Valuing Ridgefield Acquisition Corp. (RDGA) requires multiple metrics. Compare P/E, P/S, and EV/EBITDA against sector peers for a full view.

What research should beginners do before buying RDGA?

Before investing in Ridgefield Acquisition Corp. (RDGA), research these four areas: (1) the company's revenue model and competitive position (see Company Overview), (2) financial health through revenue growth, margins, and cash flow (see MoonshotScore), (3) what Wall Street analysts recommend and their price targets (see Analyst tab), and (4) specific risk factors that could impact the stock (see Risk Factors section).

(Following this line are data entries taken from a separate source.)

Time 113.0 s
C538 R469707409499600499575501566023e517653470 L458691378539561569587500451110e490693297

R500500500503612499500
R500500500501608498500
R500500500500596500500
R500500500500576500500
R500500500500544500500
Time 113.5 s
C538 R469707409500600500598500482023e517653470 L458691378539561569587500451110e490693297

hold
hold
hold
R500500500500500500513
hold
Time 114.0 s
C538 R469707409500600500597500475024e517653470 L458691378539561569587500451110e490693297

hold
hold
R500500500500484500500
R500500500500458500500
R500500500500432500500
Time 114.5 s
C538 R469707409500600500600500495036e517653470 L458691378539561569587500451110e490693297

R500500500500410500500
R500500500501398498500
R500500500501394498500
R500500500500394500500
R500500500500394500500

Disclaimer: This content is for informational purposes only and does not constitute investment advice. Always do your own research and consult a financial advisor.

Official Resources

Price as of Analysis updated
Data Sources & Methodology
Market data powered by Financial Modeling Prep & Yahoo Finance. AI analysis by Stock Expert AI proprietary algorithms. Technical indicators via industry-standard calculations. Last updated: .
Data Provenance
Sources: Financial Modeling Prep (FMP) — Primary · Yahoo Finance — Fallback · Alpaca — Tertiary
Last fetched:
Cache TTL: Quote 5min · Profile 7d · Financials 7d · Insider 48h
How we use AI: Numbers are pulled directly from FMP & Yahoo Finance — our AI writes the analysis, it never edits the figures.
Data provided as-is for educational purposes. Not financial advice. Methodology

Data provided for informational purposes only.

Analysis Notes
  • Limited information available on the company's operations and future plans.
  • OTC market carries higher risks than major exchanges.